Wer Deutscher ist, kann der Gesetzgeber im Staatsangehörigkeitsrecht regeln. Der sogenannten „Herrschaft in Deutschland unterworfen“ zu sein, nämlich sich an Gesetze halten zu müssen und Steuern zu zahlen, ist allerdings kein Kriterium. Das gleiche gilt für die Ebene der Länder und der Städte und Gemeinden. Das Bundesverfassungsgericht hat entschieden, dass Kommunen gegenüber Ländern und dem Bund keine Sonderstellung genießen. Auch dort wird die Staatsgewalt nur vom Volk, das heißt, den deutschen Staatsangehörigen ausgeübt, die die jeweilige Vertretung zu wählen haben.

Für EU-Bürger besteht auf kommunaler Ebene eine Ausnahme. Sie genießen seit 1992 eine Sonderbehandlung und haben einen anderen Status. Das liegt im Auftrag der europäischen Integration begründet, der schon seit 1949 in der Präambel des Grundgesetzes steht. Ausschließlich diesen Punkt hat das Bundesverfassungsgericht in seinem Urteil aus dem Jahre 1990 erwähnt, auf das sich die Opposition argumentativ beruft.  Bezogen auf Drittstaatenangehörige hat das Bundesverfassungsgericht keine entsprechende Äußerung gemacht. Insoweit schafft  Artikel 23 GG eine besondere Legitimationsgrundlage für ein kommunales Wahlrecht für EU-Ausländer. Deshalb liegt kein Verstoß gegen Artikel 3 GG vor, denn es gilt der alte Rechtsgrundsatz, wonach man Gleiches gleich und Ungleiches ungleich behandeln muss.

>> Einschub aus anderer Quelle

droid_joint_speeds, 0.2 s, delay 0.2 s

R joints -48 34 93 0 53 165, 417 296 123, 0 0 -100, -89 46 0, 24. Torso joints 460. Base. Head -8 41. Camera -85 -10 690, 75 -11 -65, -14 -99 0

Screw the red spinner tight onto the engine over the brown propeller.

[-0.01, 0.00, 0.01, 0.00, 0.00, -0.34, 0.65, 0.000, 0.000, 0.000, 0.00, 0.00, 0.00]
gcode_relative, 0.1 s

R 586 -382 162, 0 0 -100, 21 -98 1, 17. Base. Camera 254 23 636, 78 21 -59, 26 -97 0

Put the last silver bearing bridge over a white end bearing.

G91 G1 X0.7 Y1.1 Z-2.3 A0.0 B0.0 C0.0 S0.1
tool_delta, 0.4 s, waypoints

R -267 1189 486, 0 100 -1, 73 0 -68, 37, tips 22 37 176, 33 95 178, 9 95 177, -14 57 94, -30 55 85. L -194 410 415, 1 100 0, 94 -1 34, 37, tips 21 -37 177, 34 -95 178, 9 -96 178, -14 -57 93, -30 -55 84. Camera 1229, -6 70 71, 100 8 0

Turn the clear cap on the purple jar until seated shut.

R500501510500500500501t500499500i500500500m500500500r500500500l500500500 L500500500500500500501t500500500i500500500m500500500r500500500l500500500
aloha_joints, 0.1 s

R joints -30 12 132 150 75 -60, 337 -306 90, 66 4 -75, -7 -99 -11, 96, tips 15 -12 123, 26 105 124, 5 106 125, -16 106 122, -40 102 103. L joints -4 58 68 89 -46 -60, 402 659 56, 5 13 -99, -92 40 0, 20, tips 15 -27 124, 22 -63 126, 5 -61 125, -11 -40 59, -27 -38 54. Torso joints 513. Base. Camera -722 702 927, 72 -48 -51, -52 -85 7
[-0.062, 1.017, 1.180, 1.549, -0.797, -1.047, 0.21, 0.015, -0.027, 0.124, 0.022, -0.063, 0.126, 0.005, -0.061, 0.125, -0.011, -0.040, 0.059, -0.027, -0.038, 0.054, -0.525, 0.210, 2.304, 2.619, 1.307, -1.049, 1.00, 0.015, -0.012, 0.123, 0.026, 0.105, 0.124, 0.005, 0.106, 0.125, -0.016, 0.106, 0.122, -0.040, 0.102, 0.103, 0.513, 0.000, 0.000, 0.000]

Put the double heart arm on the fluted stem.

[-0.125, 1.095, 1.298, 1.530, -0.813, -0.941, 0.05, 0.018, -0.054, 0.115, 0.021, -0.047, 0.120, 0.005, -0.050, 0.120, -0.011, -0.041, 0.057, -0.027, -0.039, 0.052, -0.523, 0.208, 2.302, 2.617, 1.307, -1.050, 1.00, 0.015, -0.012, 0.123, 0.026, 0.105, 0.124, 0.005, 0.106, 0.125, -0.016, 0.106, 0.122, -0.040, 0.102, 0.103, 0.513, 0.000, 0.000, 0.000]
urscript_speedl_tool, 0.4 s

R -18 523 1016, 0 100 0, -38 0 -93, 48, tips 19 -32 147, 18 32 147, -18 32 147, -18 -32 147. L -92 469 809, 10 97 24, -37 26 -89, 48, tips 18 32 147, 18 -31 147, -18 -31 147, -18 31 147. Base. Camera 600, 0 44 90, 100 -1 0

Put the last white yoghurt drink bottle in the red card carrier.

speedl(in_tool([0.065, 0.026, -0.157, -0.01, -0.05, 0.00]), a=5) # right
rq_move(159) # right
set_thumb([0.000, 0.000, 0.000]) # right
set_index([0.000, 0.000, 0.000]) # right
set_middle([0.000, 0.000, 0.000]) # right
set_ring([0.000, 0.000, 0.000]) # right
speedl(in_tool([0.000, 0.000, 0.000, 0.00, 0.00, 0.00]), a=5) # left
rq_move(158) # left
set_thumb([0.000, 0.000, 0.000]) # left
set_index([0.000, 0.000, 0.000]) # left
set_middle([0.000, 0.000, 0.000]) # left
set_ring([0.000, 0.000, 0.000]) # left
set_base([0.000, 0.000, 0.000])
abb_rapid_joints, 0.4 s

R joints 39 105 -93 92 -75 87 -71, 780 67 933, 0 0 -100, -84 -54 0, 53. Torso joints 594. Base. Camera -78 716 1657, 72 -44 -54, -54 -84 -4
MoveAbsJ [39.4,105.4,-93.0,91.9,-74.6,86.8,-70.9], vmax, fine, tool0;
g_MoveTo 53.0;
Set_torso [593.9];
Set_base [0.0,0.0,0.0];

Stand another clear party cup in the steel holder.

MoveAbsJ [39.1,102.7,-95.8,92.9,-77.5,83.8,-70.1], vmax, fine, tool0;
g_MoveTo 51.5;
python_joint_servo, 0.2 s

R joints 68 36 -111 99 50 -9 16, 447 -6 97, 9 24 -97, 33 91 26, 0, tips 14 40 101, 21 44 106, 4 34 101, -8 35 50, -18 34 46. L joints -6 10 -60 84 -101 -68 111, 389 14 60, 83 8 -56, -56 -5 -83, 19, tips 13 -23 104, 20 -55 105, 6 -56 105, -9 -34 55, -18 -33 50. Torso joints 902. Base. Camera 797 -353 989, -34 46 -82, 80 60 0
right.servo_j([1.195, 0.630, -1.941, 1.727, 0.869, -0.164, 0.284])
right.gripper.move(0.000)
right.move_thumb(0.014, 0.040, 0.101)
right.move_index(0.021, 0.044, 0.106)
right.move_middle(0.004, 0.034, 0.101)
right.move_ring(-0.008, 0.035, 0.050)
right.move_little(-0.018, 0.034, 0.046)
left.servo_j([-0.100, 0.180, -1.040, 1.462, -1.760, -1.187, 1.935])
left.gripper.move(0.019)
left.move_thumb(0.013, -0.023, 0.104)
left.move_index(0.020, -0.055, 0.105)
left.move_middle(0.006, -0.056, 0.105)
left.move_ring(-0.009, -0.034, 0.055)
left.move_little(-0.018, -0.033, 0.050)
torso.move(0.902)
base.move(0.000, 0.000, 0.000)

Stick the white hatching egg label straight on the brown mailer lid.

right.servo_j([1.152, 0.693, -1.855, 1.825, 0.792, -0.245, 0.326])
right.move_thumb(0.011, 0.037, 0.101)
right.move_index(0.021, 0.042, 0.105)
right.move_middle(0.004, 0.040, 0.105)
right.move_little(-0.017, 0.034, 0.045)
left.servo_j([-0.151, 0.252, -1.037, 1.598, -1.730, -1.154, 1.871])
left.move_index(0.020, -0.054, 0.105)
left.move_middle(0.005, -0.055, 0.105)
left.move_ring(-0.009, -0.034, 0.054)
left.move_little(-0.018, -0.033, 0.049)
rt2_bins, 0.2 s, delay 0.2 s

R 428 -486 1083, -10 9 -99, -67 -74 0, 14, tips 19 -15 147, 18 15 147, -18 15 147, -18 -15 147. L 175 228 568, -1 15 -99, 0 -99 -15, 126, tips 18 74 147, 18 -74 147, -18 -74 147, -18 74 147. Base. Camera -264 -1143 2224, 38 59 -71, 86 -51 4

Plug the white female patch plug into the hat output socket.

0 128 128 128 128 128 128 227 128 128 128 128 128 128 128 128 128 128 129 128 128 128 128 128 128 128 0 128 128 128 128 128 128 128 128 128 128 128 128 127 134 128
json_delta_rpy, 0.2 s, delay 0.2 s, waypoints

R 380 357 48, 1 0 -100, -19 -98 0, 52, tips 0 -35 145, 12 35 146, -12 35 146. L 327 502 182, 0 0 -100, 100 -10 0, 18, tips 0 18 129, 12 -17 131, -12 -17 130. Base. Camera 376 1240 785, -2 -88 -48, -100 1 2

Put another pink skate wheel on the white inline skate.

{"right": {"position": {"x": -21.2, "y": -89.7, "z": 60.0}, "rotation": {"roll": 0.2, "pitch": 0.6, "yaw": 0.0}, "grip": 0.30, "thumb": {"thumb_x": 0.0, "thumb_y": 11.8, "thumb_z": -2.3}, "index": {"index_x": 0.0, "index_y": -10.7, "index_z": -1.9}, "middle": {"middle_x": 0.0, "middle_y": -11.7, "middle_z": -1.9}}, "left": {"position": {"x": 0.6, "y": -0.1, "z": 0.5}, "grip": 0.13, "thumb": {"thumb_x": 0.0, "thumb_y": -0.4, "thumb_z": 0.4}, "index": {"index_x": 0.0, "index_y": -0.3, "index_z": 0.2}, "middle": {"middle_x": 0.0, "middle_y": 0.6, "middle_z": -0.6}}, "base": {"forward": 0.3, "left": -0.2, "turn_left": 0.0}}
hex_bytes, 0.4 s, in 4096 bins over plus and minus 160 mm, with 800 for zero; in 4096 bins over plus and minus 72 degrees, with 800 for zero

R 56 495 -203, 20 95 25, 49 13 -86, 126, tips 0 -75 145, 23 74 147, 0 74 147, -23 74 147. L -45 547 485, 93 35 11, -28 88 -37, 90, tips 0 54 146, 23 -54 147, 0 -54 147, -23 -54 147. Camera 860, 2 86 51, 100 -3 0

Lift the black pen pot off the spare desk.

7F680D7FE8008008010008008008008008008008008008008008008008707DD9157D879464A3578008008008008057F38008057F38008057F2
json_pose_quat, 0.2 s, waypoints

Selbstverständlich besteht ein Menschenrecht auf politische Teilhabe, auch dies hat das Bundesverfassungsgericht bereits ausgesprochen und zwar als Auftrag an den jeweiligen Staat. Nur hat es auch gesagt, dass der Weg, den unsere Verfassung vorzeichnet, um diesen Anspruch einzulösen, der Weg über die Einbürgerung ist.

Sowohl politische als auch rechtliche Argumente sprechen deshalb gegen die Einführung eines kommunalen Ausländerwahlrechts. Stattdessen werden wir uns weiterhin mit besten Kräften dafür einsetzen, dass Integration in unserem Land gelingt, vollendet mit der Einbürgerung und der Verleihung des aktiven und passiven Wahlrechts.

 

 

2 Kommentare zu »Erst Integration dann Wahlrecht – nicht umgekehrt«

  1. Dobrila Becskei schrieb:

    Hallo,für mich ist,Leider,noch nicht so weit,weil ich schon 1 Jahr(nach erfogreiche Einbürgerung Test und 24 Jahre Leben und Arbeit(und zwar sehr harte-als Exam.Krankenschwester) im Frankfurt/Main letztes Jahr absolwiert habe,noch auf Ausbürgerung aus Rep.Serbien warten muss!Gibt es irgendeine Möglihkeit es schneller ztu bekommen?Persönlich habe nicht erreicht-vor Ort!Es sind alle „GÖTTER“dort unnereihbar:kein mail,kein Telepfonat,kein Termin zum Gespräch.Kein Forum wie bei Ihnen.Danke für Geduld. Liebe grüsse Dobrila Becskei

  2. Ockenga schrieb:

    Als das Kaiserreich unterging und sich unsere Kultur wesentlich änderte, kam die Demokratie.

    So ging es in allen Ländern. Lediglich brutale Gewalt ist in der Lage, einen anderen Weg zu beschreiten. Für Friedenszeiten ist deshalb unbestritten, dass eine Gesellschaftsform und die für sie optimale politische Organisation immer nur das Ergebnis ihrer Kultur sein kann. Alles Andere ist übergestülpt. Die Folgen derartiger politischer Zwangs-Kolonisationen sind weltweit zu besichtigen.

    Folglich müssen erst die Gegensätze der zu vereinigenden Systeme kulturell angeglichen werden. Erst wenn die Differenzen als nicht mehr unüberbrückbar gelten, kann vorsichtig und rücksichtsvoll eine politische Zusammenarbeit begonnen werden.

    Die muss mit ihren Vorgaben/Gesetzen dann aber immer noch die unvermeidlichen kulturellen, ethnischen und sonstigen die Identität der Einzelstaaten bestimmenden Besonderheiten beachten und in den Gesetzen berücksichtigen.

    Dagegen steht aber, wenn auch nur noch schemenhaft sichtbar, die Sozialistische Internationale. In Brüssel kann man diese geheime Kraft besichtigen.